We are seeking an experienced AWS Networking Specialist to diagnose and resolve an ongoing VPN connection issue.
Our multi-account environment uses a Transit Gateway with lab and production VPCs, and the VPN has been running smoothly for over a year.
Recently, however, the connection has started resetting every hour without a clear cause.
1.
AWS periodically updates the firmware and software of managed services (including Site-to-Site VPN and Transit Gateway).
During one of these updates, AWS may have changed cryptographic policy parameters or security association (SA) lifetimes.
2.
AWS periodically publishes updated cryptographic recommendations, such as moving to more secure IKEv2 algorithms and retiring weak ciphers.
If your infrastructure automatically follows these best practices (e.g., through Terraform/CloudFormation with security policy compliance checks), then updating the templates may change the VPN settings.
3.
If your administrator has enabled new features (for example, advanced monitoring, additional VPN sessions, or High Availability functions), some parts of the VPN connection settings might revert to default values that differ from the previous configuration.
This is especially likely in multi-account environments, where a change made in one place (for example, via AWS Organizations or Resource Access Manager) can affect all associated Transit Gateway settings.
4.
For IPsec tunnels, periodic rekeying is normal behavior.
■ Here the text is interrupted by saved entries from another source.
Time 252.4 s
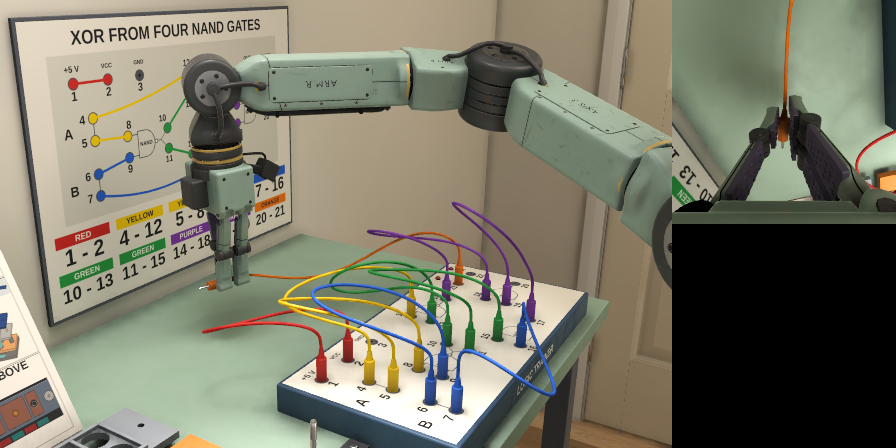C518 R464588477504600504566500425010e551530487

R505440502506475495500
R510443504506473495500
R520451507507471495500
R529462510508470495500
However, if the Phase 1 or Phase 2 lifetime is suddenly shortened after an update, the session may be reestablished more frequently.
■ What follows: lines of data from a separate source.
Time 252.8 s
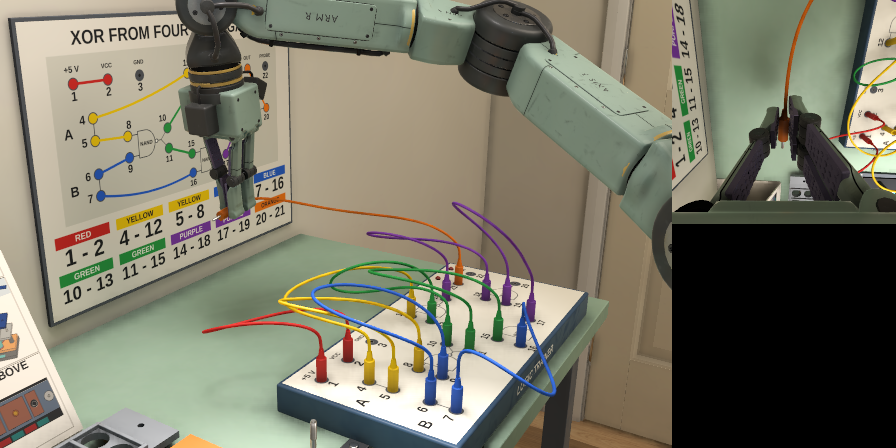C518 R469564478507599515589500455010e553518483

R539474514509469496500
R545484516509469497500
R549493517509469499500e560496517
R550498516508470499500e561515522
If there is a desynchronization with the local side, the tunnel may drop or reset every hour or half hour.
5.
Your administrator might have enabled (or changed) the parameter «rekey margin time», which defines how long before the SA ends renegotiation starts.
6.
In a multi-account environment, it is not uncommon for multiple people to have access (through different roles or organizations).
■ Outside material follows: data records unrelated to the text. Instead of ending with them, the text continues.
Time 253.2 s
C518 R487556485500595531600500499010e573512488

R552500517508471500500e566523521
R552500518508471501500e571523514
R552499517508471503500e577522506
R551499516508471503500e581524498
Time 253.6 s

It is possible that someone has temporarily changed the settings (e.g. to test another tunnel) and then partially reverted them, resulting in some incompatibility with the local VPN gateway.
7.
If you have updated the software (for example, the firmware of a firewall, router, or VPN gateway) or replaced any equipment, the IPsec parameters or keep-alive mechanisms may have changed, resulting in disconnections.
8.
In an AWS Transit Gateway environment, especially with multiple VPCs and accounts in use, random or scheduled changes (for example, adding or removing route tables, prefixes, or attachments) can lead to improper routing.
9.
Periodic network outages occurring every 60 minutes may be due to DHCP leases or NAT timeouts at an internet service provider (ISP).
10.
If your local (on-premises) gateway (or router) is configured to obtain an external IP address via DHCP from the provider, and the provider issues a short-term lease (for example, exactly 60 minutes), then the following scenario is possible:
- When the lease is renewed at the 50th or 55th minute (depending on the mechanism), the router can break the session for a fraction of a second or completely change the IP address (if the pool of dynamic addresses changes).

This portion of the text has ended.